There was one time when I was at morning OMCircle and feeling particularly emotional. My body was in tune with that and I allowed myself to slowly let go. My partner ended his frame sharing his gratitude and that he felt slight tears surfacing in his eyes. That's effing incredible. For me, that's connection.
Unconventional, alternative, new-age, call it what you want. It feels good to feel good. Now is the time to be present, grateful, and express ourselves.
So I signed up for the OneTaste Coaching Program starting in November! I’m excited and a bit scared to not only uncover hidden truths in my altered perception of sexuality but also for this opportunity to work on coaching skills as well. This is just the beginning of internal mastery and invoking inspiration.
I’d love to discuss OM or my challenge/experience with fear/letting go and my progress thus far.
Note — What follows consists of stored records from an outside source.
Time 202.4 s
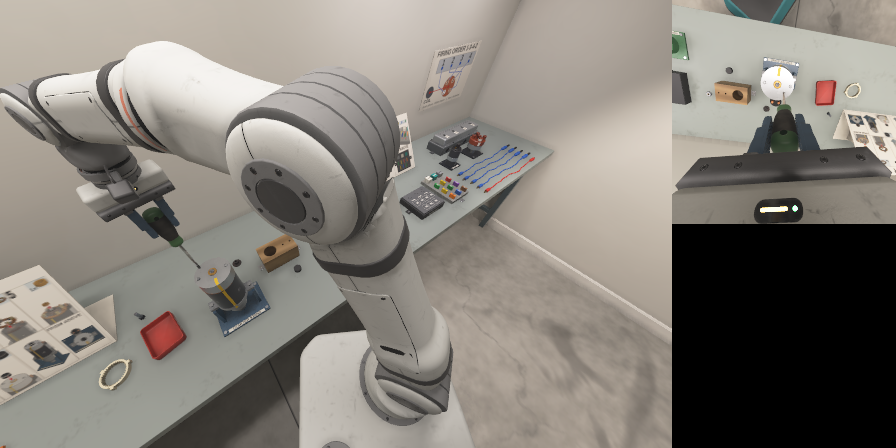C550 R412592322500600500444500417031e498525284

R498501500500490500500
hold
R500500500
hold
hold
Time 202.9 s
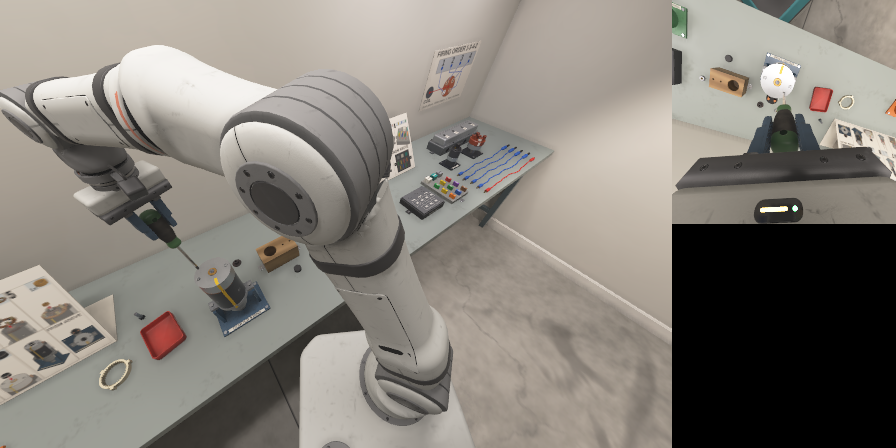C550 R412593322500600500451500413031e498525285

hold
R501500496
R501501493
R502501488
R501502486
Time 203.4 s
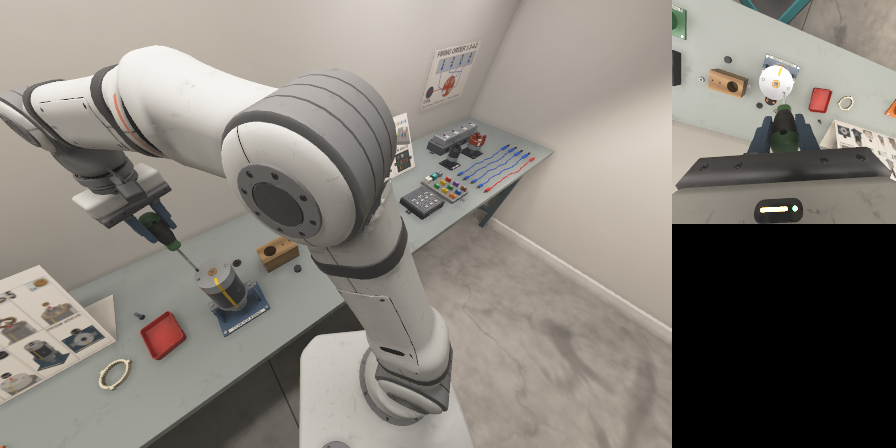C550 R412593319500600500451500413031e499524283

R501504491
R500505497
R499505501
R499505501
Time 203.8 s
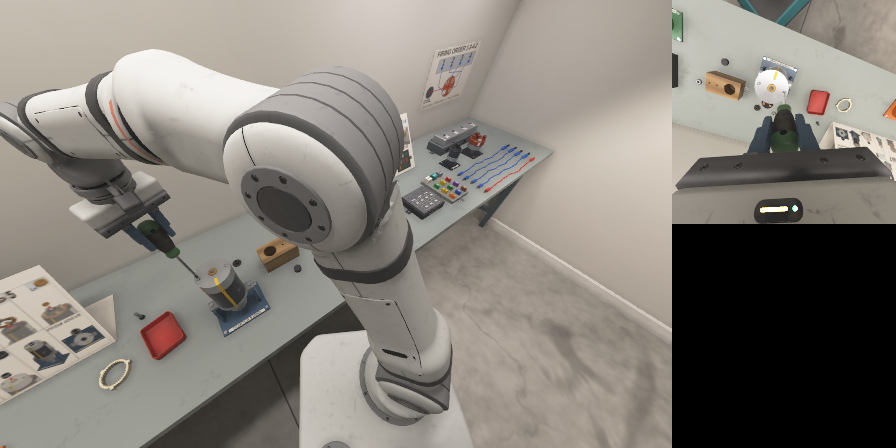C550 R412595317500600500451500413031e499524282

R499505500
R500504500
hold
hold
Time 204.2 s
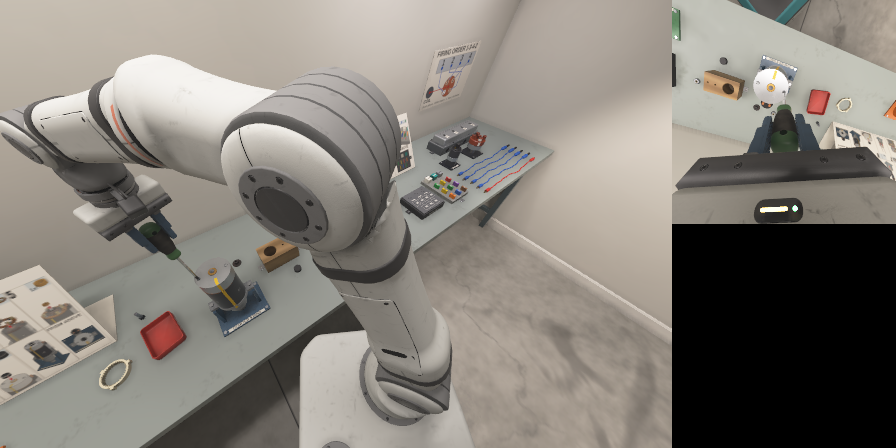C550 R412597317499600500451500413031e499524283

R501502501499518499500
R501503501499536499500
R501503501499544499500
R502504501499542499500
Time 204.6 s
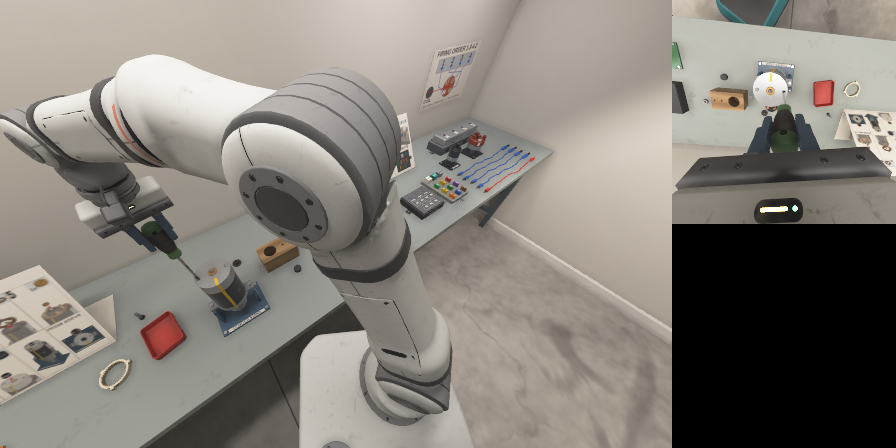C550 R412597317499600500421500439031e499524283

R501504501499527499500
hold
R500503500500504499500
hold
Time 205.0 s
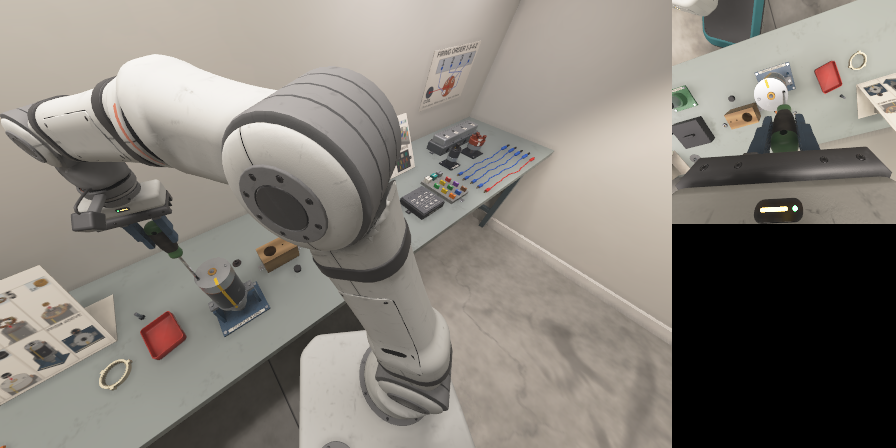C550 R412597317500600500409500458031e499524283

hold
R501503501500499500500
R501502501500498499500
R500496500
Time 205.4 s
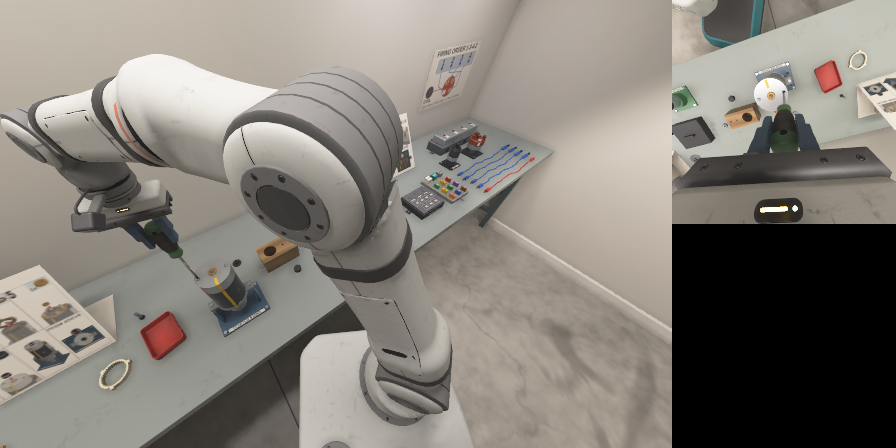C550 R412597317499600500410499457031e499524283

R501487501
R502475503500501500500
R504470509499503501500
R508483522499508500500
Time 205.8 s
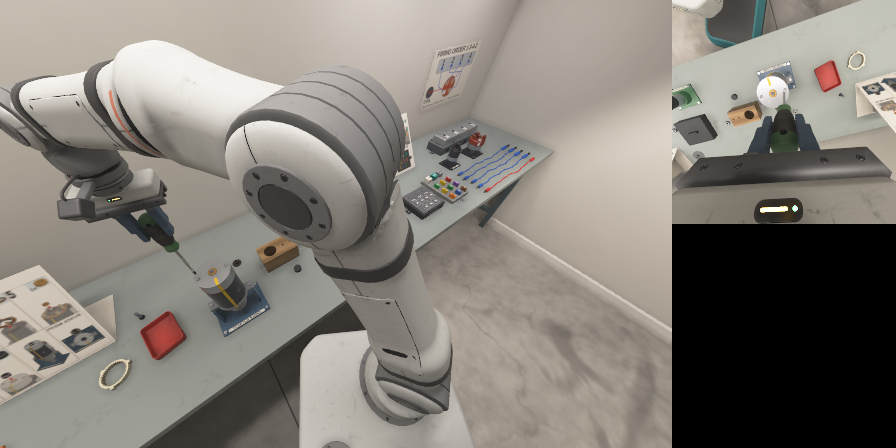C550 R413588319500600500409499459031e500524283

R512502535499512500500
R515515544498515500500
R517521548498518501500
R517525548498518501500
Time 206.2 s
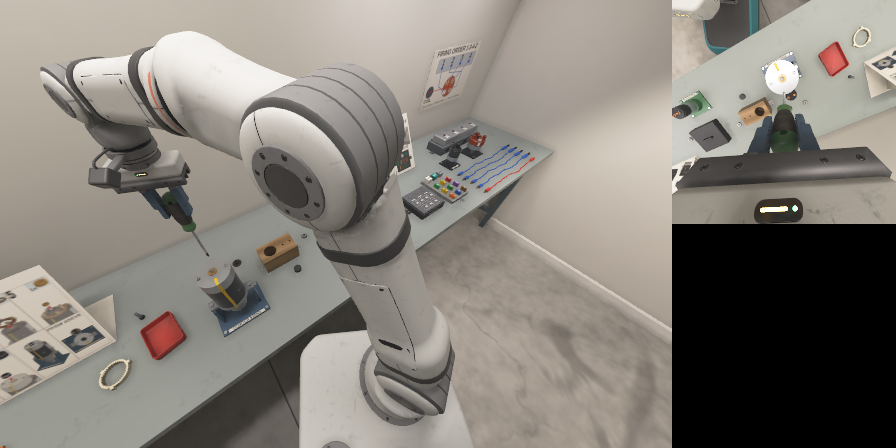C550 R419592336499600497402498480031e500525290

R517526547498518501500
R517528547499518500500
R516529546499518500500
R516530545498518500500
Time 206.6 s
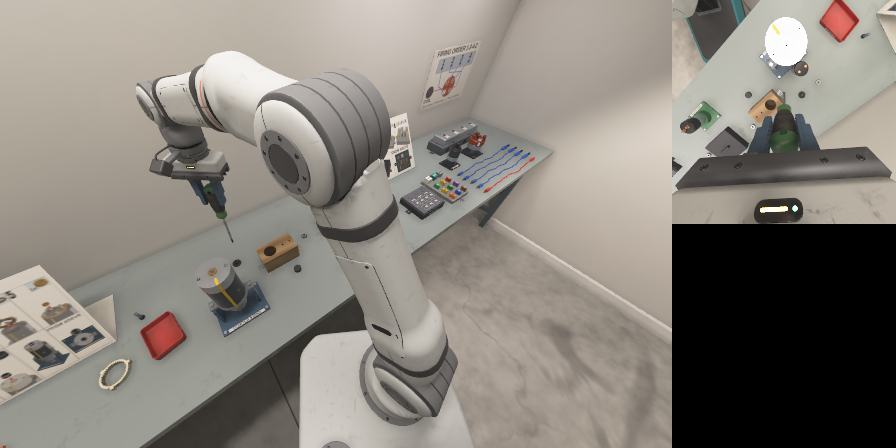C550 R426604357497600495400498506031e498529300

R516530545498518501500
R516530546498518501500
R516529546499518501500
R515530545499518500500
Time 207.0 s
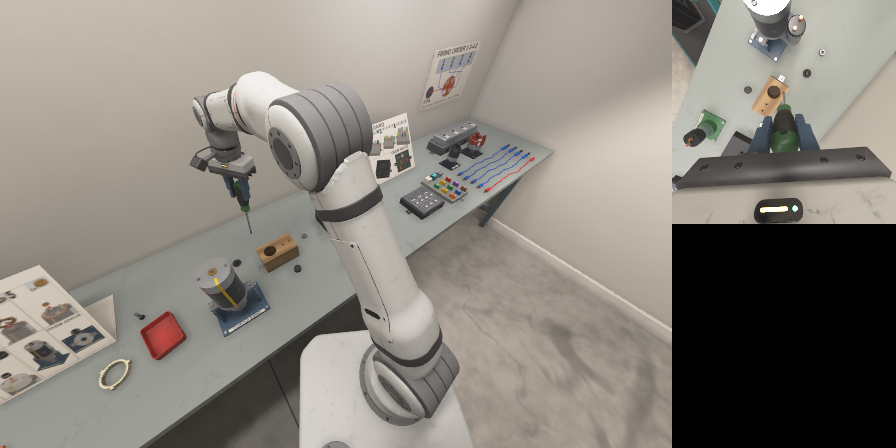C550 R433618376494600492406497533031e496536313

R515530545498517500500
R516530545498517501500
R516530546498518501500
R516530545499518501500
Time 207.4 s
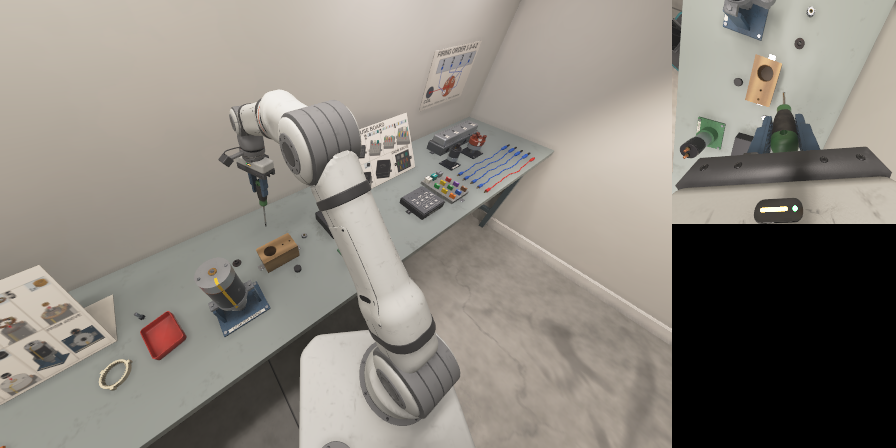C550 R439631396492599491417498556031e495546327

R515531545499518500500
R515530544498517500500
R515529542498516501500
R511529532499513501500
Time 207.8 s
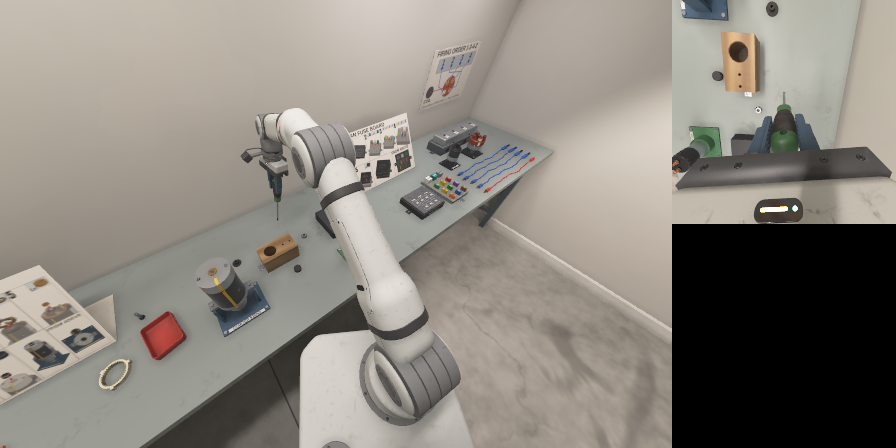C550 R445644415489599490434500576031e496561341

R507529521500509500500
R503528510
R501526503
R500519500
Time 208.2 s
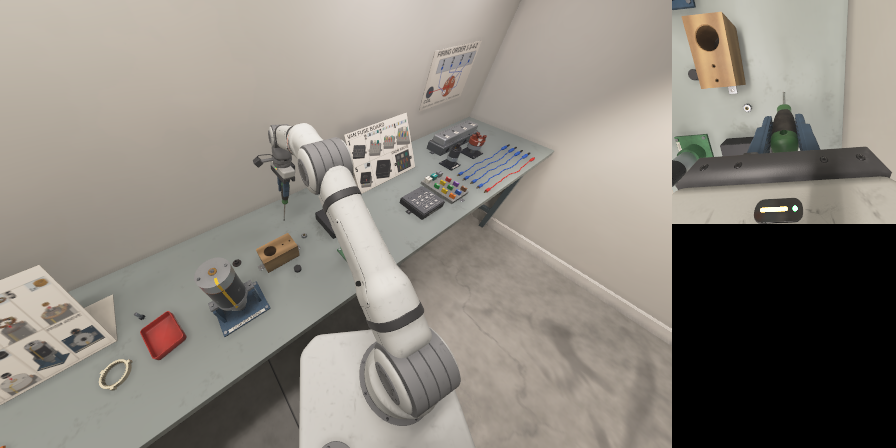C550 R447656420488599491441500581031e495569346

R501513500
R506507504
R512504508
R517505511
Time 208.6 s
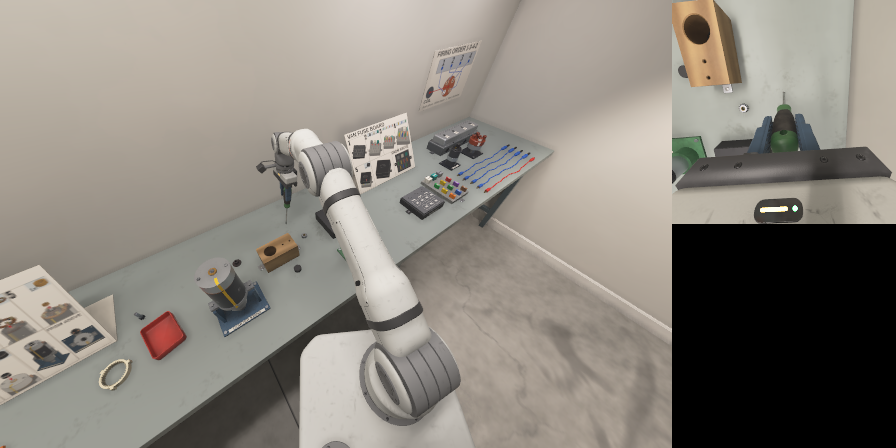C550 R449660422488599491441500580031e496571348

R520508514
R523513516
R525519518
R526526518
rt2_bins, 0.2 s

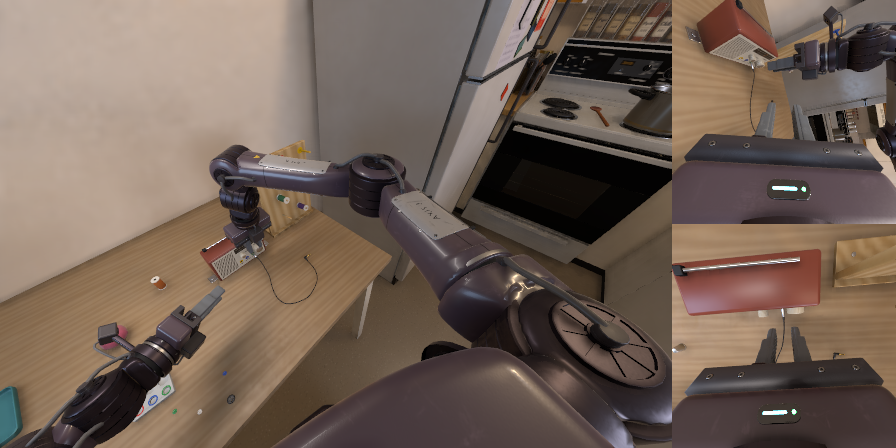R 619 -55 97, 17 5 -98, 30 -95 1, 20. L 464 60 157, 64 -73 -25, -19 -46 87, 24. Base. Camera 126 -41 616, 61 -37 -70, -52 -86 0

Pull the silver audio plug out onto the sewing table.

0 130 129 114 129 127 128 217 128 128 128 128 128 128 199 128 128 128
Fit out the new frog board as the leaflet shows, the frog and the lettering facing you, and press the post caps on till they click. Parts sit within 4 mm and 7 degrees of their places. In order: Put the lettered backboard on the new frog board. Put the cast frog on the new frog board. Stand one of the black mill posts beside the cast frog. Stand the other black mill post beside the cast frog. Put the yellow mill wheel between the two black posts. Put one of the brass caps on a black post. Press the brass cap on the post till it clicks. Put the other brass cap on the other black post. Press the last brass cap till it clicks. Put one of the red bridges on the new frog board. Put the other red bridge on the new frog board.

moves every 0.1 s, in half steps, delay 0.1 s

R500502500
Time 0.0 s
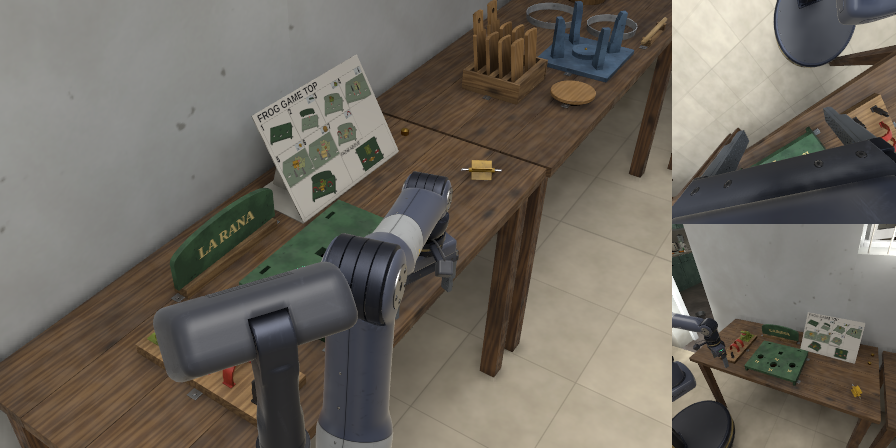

If you're interested in learning more, feel free to message me directly firstname.lastname@example.org.
OH! Check out the Q&A with Natalie Thiel from OneTaste and find out their 5 Values here !
CREATE A LIFE YOU LOVE
For those who want to start practicing on how to lean into their desires, start small.
It doesn't have to be about OM or sex or grand wild gestures to live a crazy life of adventure and instability...
The whole point of this reflection, with personal vulnerable storytelling, was simply a call to action: just to be present to how you feel
To be whole is to make space for the whole range of human emotion. We’re all in this together.
Small deliberate actions inspired by your true desires create a life you love.
For example, if one of your core desires is to feel “love and connection.” Some small deliberate actions for that could be just to just ask for longer hugs, platonic cuddles, or to call up old friends and family to catch up.
Love and connection doesn’t mean having one wine glass too many and sleeping with the closest person next to you. Desire shouldn't mean getting what you want at the expense of other people and yourself. Assume your self-worth and respect other people in doing so.
It’s important to note that if you have to step outside of yourself, away from your values and Soul, to get your needs met, then you’re not really going to get your needs met. Rooted within our core desired feelings is still our value system which I still encourage everyone to be mindful of!!!!
You see what I did there?
MINDFUL : VALUES :: LISTEN : FEELINGS :: CONNECT: DESIRE
Be MINDFUL of your values. LISTEN to your feelings. CONNECT to your desires.
Lastly some questions to consider:
My core desired feelings:
My core values:
What do I need to do to feel the way I want to feel?
My intentions and small goals for this week/month/year?
I guess this is just the beginning. Thanks for listening.